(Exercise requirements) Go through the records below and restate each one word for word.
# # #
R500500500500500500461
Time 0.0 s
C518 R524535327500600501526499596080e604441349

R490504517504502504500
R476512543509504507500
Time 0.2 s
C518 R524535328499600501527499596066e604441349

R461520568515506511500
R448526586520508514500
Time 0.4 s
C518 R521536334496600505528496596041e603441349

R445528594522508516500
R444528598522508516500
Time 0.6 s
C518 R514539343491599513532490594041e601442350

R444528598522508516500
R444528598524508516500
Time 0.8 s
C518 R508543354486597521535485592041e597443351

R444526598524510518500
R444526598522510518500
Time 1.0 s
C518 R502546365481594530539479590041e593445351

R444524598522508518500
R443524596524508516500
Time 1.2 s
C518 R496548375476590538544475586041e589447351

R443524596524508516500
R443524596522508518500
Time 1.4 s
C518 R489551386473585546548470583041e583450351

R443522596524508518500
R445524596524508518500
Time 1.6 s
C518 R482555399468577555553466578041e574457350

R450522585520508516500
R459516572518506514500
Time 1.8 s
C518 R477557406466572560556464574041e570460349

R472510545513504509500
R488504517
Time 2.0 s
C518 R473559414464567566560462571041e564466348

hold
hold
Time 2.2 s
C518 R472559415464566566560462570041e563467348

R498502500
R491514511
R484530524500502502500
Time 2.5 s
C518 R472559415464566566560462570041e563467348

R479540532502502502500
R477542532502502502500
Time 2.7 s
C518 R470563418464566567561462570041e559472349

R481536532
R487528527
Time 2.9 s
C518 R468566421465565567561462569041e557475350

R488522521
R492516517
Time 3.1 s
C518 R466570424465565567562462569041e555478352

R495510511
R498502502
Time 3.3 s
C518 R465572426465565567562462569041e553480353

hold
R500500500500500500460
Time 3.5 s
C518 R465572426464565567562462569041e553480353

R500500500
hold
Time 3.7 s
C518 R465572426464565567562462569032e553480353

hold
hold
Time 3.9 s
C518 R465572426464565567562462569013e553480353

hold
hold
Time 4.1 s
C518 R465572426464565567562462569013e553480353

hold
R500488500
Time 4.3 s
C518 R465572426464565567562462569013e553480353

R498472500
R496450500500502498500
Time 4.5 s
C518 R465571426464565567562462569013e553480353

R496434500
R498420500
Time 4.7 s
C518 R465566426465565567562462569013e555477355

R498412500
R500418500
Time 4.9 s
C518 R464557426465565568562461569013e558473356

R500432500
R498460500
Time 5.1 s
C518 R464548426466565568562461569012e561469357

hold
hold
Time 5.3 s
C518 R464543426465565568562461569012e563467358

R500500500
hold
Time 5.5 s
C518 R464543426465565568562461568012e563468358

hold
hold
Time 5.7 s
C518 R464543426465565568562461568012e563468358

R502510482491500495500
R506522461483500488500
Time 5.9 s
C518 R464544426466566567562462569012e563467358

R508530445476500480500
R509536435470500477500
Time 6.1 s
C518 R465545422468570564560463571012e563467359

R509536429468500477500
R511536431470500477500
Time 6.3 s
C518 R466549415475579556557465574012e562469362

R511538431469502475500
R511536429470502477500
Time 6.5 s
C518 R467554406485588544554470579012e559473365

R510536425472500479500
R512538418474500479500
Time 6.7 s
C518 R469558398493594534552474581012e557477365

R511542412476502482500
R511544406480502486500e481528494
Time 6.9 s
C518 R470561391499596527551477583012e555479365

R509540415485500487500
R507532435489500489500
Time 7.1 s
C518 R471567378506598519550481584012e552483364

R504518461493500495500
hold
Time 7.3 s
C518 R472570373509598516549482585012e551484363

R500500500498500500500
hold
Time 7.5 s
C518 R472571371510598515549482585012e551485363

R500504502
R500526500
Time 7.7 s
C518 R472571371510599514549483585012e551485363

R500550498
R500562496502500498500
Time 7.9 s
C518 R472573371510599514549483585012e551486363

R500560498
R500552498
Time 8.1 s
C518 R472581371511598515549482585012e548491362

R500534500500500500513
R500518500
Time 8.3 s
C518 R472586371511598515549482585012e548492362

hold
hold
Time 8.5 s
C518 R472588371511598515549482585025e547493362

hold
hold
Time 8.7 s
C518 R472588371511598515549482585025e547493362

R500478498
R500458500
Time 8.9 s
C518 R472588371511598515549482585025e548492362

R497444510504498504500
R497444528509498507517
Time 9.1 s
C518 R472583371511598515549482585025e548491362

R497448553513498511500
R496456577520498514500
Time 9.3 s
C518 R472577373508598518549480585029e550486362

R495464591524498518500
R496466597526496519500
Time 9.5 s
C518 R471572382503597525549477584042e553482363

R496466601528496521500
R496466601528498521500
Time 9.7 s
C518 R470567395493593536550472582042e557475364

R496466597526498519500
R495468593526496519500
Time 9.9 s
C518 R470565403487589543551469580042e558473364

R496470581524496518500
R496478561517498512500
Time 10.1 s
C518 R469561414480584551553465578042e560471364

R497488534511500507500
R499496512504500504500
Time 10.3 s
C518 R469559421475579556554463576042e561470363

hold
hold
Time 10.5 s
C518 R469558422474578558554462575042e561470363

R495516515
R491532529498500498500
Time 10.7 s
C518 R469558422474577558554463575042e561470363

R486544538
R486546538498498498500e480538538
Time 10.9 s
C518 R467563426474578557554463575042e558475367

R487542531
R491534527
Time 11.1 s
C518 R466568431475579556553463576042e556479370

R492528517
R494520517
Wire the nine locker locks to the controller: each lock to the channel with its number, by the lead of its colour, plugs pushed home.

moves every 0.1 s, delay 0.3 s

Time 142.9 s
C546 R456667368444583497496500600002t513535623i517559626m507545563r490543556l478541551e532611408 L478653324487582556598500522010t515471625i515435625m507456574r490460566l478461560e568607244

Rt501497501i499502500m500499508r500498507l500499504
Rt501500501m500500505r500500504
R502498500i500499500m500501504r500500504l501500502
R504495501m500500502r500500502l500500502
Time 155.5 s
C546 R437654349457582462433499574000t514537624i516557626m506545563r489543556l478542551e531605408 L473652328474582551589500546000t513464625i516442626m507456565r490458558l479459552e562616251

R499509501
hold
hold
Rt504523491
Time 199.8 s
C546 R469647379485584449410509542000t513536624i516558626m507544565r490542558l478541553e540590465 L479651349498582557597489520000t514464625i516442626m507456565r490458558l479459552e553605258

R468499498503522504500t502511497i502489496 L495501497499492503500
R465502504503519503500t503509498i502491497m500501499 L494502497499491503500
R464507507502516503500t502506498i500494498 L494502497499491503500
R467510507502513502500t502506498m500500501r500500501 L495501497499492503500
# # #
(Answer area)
R500500500500500500461
Time 0.0 s
C518 R524535327500600501526499596080e604441349

R490504517504502504500
R476512543509504507500
Time 0.2 s
C518 R524535328499600501527499596066e604441349

R461520568515506511500
R448526586520508514500
Time 0.4 s
C518 R521536334496600505528496596041e603441349

R445528594522508516500
R444528598522508516500
Time 0.6 s
C518 R514539343491599513532490594041e601442350

R444528598522508516500
R444528598524508516500
Time 0.8 s
C518 R508543354486597521535485592041e597443351

R444526598524510518500
R444526598522510518500
Time 1.0 s
C518 R502546365481594530539479590041e593445351

R444524598522508518500
R443524596524508516500
Time 1.2 s
C518 R496548375476590538544475586041e589447351

R443524596524508516500
R443524596522508518500
Time 1.4 s
C518 R489551386473585546548470583041e583450351

R443522596524508518500
R445524596524508518500
Time 1.6 s
C518 R482555399468577555553466578041e574457350

R450522585520508516500
R459516572518506514500
Time 1.8 s
C518 R477557406466572560556464574041e570460349

R472510545513504509500
R488504517
Time 2.0 s
C518 R473559414464567566560462571041e564466348

hold
hold
Time 2.2 s
C518 R472559415464566566560462570041e563467348

R498502500
R491514511
R484530524500502502500
Time 2.5 s
C518 R472559415464566566560462570041e563467348

R479540532502502502500
R477542532502502502500
Time 2.7 s
C518 R470563418464566567561462570041e559472349

R481536532
R487528527
Time 2.9 s
C518 R468566421465565567561462569041e557475350

R488522521
R492516517
Time 3.1 s
C518 R466570424465565567562462569041e555478352

R495510511
R498502502
Time 3.3 s
C518 R465572426465565567562462569041e553480353

hold
R500500500500500500460
Time 3.5 s
C518 R465572426464565567562462569041e553480353

R500500500
hold
Time 3.7 s
C518 R465572426464565567562462569032e553480353

hold
hold
Time 3.9 s
C518 R465572426464565567562462569013e553480353

hold
hold
Time 4.1 s
C518 R465572426464565567562462569013e553480353

hold
R500488500
Time 4.3 s
C518 R465572426464565567562462569013e553480353

R498472500
R496450500500502498500
Time 4.5 s
C518 R465571426464565567562462569013e553480353

R496434500
R498420500
Time 4.7 s
C518 R465566426465565567562462569013e555477355

R498412500
R500418500
Time 4.9 s
C518 R464557426465565568562461569013e558473356

R500432500
R498460500
Time 5.1 s
C518 R464548426466565568562461569012e561469357

hold
hold
Time 5.3 s
C518 R464543426465565568562461569012e563467358

R500500500
hold
Time 5.5 s
C518 R464543426465565568562461568012e563468358

hold
hold
Time 5.7 s
C518 R464543426465565568562461568012e563468358

R502510482491500495500
R506522461483500488500
Time 5.9 s
C518 R464544426466566567562462569012e563467358

R508530445476500480500
R509536435470500477500
Time 6.1 s
C518 R465545422468570564560463571012e563467359

R509536429468500477500
R511536431470500477500
Time 6.3 s
C518 R466549415475579556557465574012e562469362

R511538431469502475500
R511536429470502477500
Time 6.5 s
C518 R467554406485588544554470579012e559473365

R510536425472500479500
R512538418474500479500
Time 6.7 s
C518 R469558398493594534552474581012e557477365

R511542412476502482500
R511544406480502486500e481528494
Time 6.9 s
C518 R470561391499596527551477583012e555479365

R509540415485500487500
R507532435489500489500
Time 7.1 s
C518 R471567378506598519550481584012e552483364

R504518461493500495500
hold
Time 7.3 s
C518 R472570373509598516549482585012e551484363

R500500500498500500500
hold
Time 7.5 s
C518 R472571371510598515549482585012e551485363

R500504502
R500526500
Time 7.7 s
C518 R472571371510599514549483585012e551485363

R500550498
R500562496502500498500
Time 7.9 s
C518 R472573371510599514549483585012e551486363

R500560498
R500552498
Time 8.1 s
C518 R472581371511598515549482585012e548491362

R500534500500500500513
R500518500
Time 8.3 s
C518 R472586371511598515549482585012e548492362

hold
hold
Time 8.5 s
C518 R472588371511598515549482585025e547493362

hold
hold
Time 8.7 s
C518 R472588371511598515549482585025e547493362

R500478498
R500458500
Time 8.9 s
C518 R472588371511598515549482585025e548492362

R497444510504498504500
R497444528509498507517
Time 9.1 s
C518 R472583371511598515549482585025e548491362

R497448553513498511500
R496456577520498514500
Time 9.3 s
C518 R472577373508598518549480585029e550486362

R495464591524498518500
R496466597526496519500
Time 9.5 s
C518 R471572382503597525549477584042e553482363

R496466601528496521500
R496466601528498521500
Time 9.7 s
C518 R470567395493593536550472582042e557475364

R496466597526498519500
R495468593526496519500
Time 9.9 s
C518 R470565403487589543551469580042e558473364

R496470581524496518500
R496478561517498512500
Time 10.1 s
C518 R469561414480584551553465578042e560471364

R497488534511500507500
R499496512504500504500
Time 10.3 s
C518 R469559421475579556554463576042e561470363

hold
hold
Time 10.5 s
C518 R469558422474578558554462575042e561470363

R495516515
R491532529498500498500
Time 10.7 s
C518 R469558422474577558554463575042e561470363

R486544538
R486546538498498498500e480538538
Time 10.9 s
C518 R467563426474578557554463575042e558475367

R487542531
R491534527
Time 11.1 s
C518 R466568431475579556553463576042e556479370

R492528517
R494520517
Wire the nine locker locks to the controller: each lock to the channel with its number, by the lead of its colour, plugs pushed home.

moves every 0.1 s, delay 0.3 s

Time 142.9 s
C546 R456667368444583497496500600002t513535623i517559626m507545563r490543556l478541551e532611408 L478653324487582556598500522010t515471625i515435625m507456574r490460566l478461560e568607244

Rt501497501i499502500m500499508r500498507l500499504
Rt501500501m500500505r500500504
R502498500i500499500m500501504r500500504l501500502
R504495501m500500502r500500502l500500502
Time 155.5 s
C546 R437654349457582462433499574000t514537624i516557626m506545563r489543556l478542551e531605408 L473652328474582551589500546000t513464625i516442626m507456565r490458558l479459552e562616251

R499509501
hold
hold
Rt504523491
Time 199.8 s
C546 R469647379485584449410509542000t513536624i516558626m507544565r490542558l478541553e540590465 L479651349498582557597489520000t514464625i516442626m507456565r490458558l479459552e553605258

R468499498503522504500t502511497i502489496 L495501497499492503500
R465502504503519503500t503509498i502491497m500501499 L494502497499491503500
R464507507502516503500t502506498i500494498 L494502497499491503500
R467510507502513502500t502506498m500500501r500500501 L495501497499492503500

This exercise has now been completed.